Q2: What is normalization? Explain 1NF, 2NF, 3NF

Why they ask: Normalization is the most tested DBMS concept. The interviewer wants you to walk through the process step by step with a table example — not just recite definitions. Show how an unnormalized table is broken down into 1NF, then 2NF, then 3NF.

// Normalization: Process of organizing data to reduce
// redundancy and dependency.

// UNNORMALIZED TABLE (Student-Course):
// | StudentID | Name   | Courses          | Instructor     |
// |-----------|--------|------------------|----------------|
// | 101       | Rahul  | DBMS, OS         | Prof A, Prof B |
// | 102       | Priya  | DBMS, Networks   | Prof A, Prof C |
// Problem: Multiple values in one cell (Courses, Instructor)

// 1NF (First Normal Form):
// Rule: Each cell must contain a single atomic value.
// | StudentID | Name   | Course   | Instructor |
// |-----------|--------|----------|------------|
// | 101       | Rahul  | DBMS     | Prof A     |
// | 101       | Rahul  | OS       | Prof B     |
// | 102       | Priya  | DBMS     | Prof A     |
// | 102       | Priya  | Networks | Prof C     |
// Problem: Name repeats for each course (partial dependency)

// 2NF (Second Normal Form):
// Rule: Must be in 1NF + no partial dependency
// (non-key columns depend on the ENTIRE primary key)
// Split into two tables:
//
// Students: | StudentID | Name  |
//           | 101       | Rahul |
//           | 102       | Priya |
//
// Enrollments: | StudentID | Course   | Instructor |
//              | 101       | DBMS     | Prof A     |
//              | 101       | OS       | Prof B     |
//              | 102       | DBMS     | Prof A     |
//              | 102       | Networks | Prof C     |
// Problem: Instructor depends on Course, not on StudentID

// 3NF (Third Normal Form):
// Rule: Must be in 2NF + no transitive dependency
// (non-key columns depend ONLY on the primary key)
// Split Enrollments further:
//
// Enrollments: | StudentID | Course   |
//              | 101       | DBMS     |
//              | 101       | OS       |
//              | 102       | DBMS     |
//              | 102       | Networks |
//
// Courses: | Course   | Instructor |
//          | DBMS     | Prof A     |
//          | OS       | Prof B     |
//          | Networks | Prof C     |
// Now each non-key column depends only on the primary key.

Q3: What is the difference between SQL and NoSQL?

Why they ask: This question tests whether you understand database design choices.
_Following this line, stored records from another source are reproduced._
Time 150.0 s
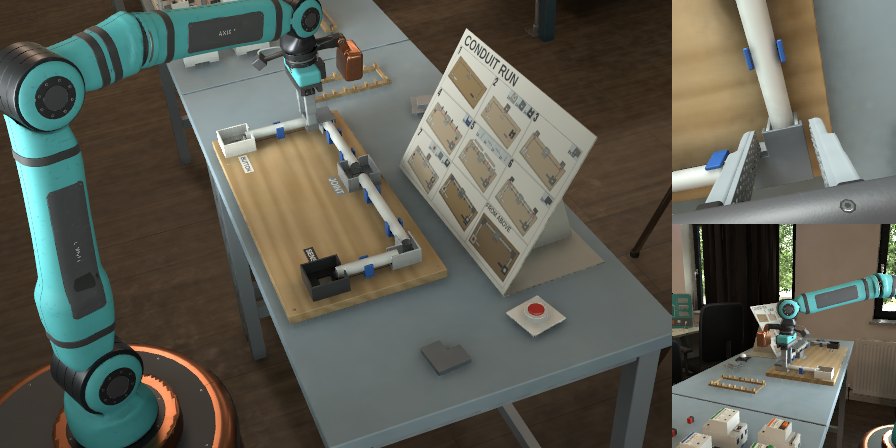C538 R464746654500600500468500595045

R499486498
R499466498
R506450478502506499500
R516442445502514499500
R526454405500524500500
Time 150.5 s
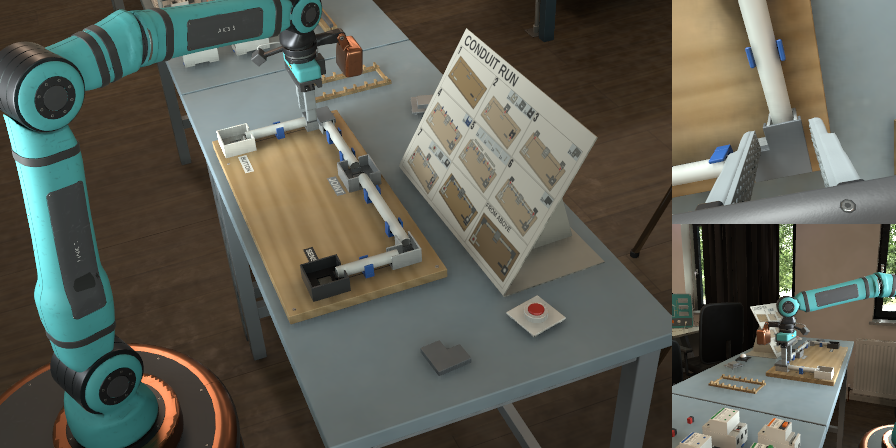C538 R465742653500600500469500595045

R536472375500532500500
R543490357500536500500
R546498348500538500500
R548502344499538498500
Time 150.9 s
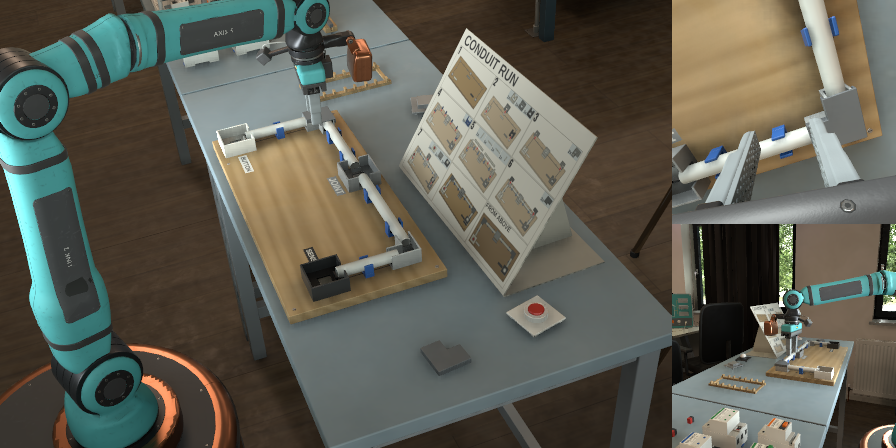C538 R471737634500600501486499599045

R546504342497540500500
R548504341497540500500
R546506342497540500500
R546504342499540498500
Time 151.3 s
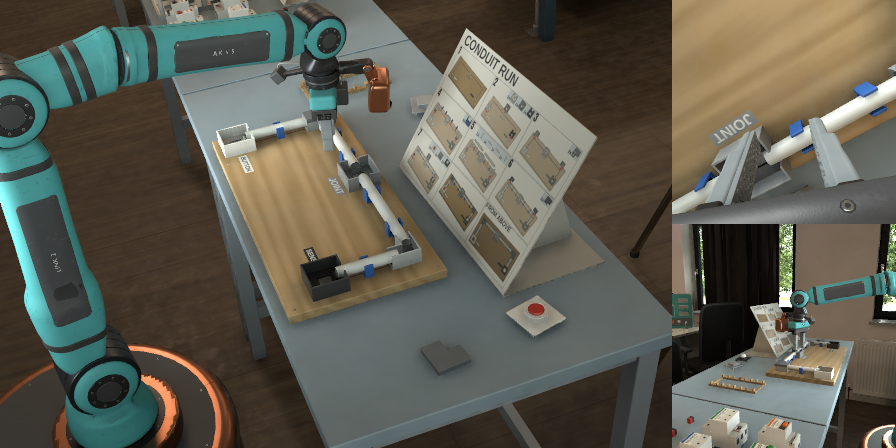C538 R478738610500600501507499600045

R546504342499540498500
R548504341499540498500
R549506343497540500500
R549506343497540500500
SQL databases are structured and relational (MySQL, PostgreSQL). NoSQL databases are flexible and non-relational (MongoDB, Cassandra). The key is knowing when to use which.
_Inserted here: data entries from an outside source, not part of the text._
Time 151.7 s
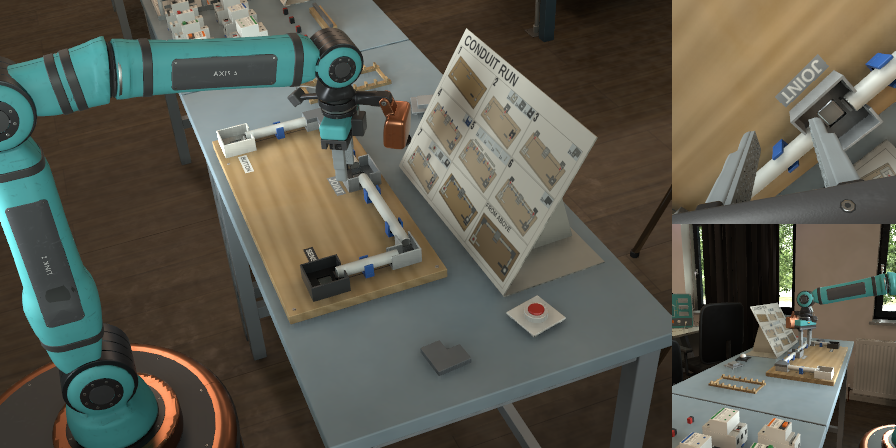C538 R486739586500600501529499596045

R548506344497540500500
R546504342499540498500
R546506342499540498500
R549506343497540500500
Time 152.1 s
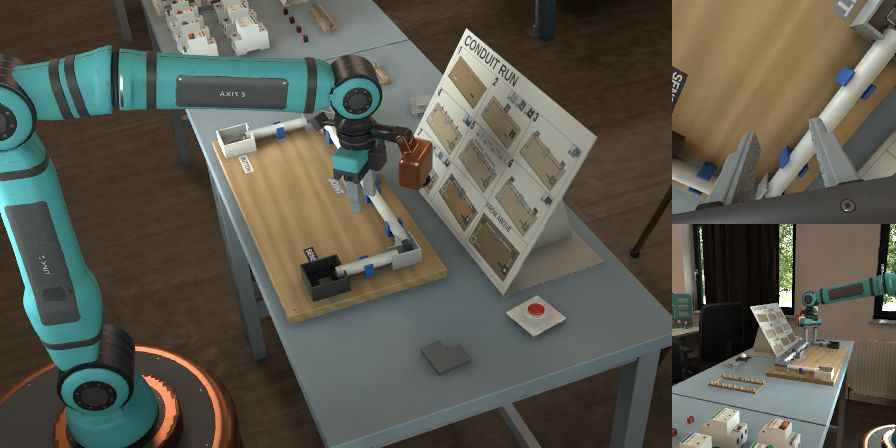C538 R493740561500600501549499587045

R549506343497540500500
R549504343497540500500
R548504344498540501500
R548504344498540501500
// SQL (Relational Databases):
// - Structured: Data stored in tables with rows and columns
// - Schema: Fixed schema — must define structure before inserting
// - ACID compliant: Atomicity, Consistency, Isolation, Durability
// - Relationships: Tables linked via foreign keys (JOINs)
// - Examples: MySQL, PostgreSQL, Oracle, SQL Server
// - Use when: Data is structured, relationships matter,
//   transactions are critical (banking, e-commerce orders)

// NoSQL (Non-Relational Databases):
// - Flexible: Data stored as documents, key-value, graphs, columns
// - Schema-less: No fixed structure — fields can vary per record
// - BASE model: Basically Available, Soft state, Eventually consistent
// - No JOINs: Data is denormalized (duplicated for speed)
// - Examples: MongoDB (documents), Redis (key-value),
//   Cassandra (column), Neo4j (graph)
// - Use when: Data is unstructured, scale is massive,
//   speed matters more than consistency (social media feeds)

// Real-world examples:
// Flipkart order system → SQL (transactions must be ACID)
// Instagram feed → NoSQL (millions of posts, speed matters)
// Aadhaar database → SQL (structured citizen data)
// Chat messages on WhatsApp → NoSQL (flexible, high volume)
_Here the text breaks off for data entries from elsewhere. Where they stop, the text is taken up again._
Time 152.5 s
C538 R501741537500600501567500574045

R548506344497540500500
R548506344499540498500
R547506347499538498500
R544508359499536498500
// Interview tip: Do not say one is "better" than the other.
// Say "it depends on the use case" and give examples.

Q4: Write a SQL query to find the second highest salary

Why they ask: This is THE most asked SQL question in IT fresher interviews — TCS, Infosys, Wipro, all of them. Knowing multiple approaches shows depth. The DENSE_RANK approach is the most impressive answer.

-- Table: Employees (id, name, salary)

-- Approach 1: Subquery (most common answer)
SELECT MAX(salary) AS second_highest
FROM Employees
WHERE salary < (SELECT MAX(salary) FROM Employees);
-- Finds the max salary that is less than the overall max

-- Approach 2: LIMIT with OFFSET (MySQL)
SELECT DISTINCT salary
FROM Employees
ORDER BY salary DESC
LIMIT 1 OFFSET 1;
-- Sorts descending, skips 1st row, takes the next one
-- DISTINCT handles duplicate salaries

-- Approach 3: DENSE_RANK (best answer — works for Nth highest)
SELECT salary FROM (
  SELECT salary, DENSE_RANK() OVER (ORDER BY salary DESC) AS rank
  FROM Employees
) ranked
WHERE rank = 2;
-- DENSE_RANK assigns ranks without gaps
-- Change rank = 2 to rank = N for Nth highest salary
-- This approach handles duplicates correctly

-- Why DENSE_RANK over RANK or ROW_NUMBER?
-- RANK: Skips ranks for ties (1, 1, 3 — no rank 2)
-- ROW_NUMBER: No ties (1, 2, 3 — arbitrary for same salary)
-- DENSE_RANK: No gaps (1, 1, 2 — correct for "second highest")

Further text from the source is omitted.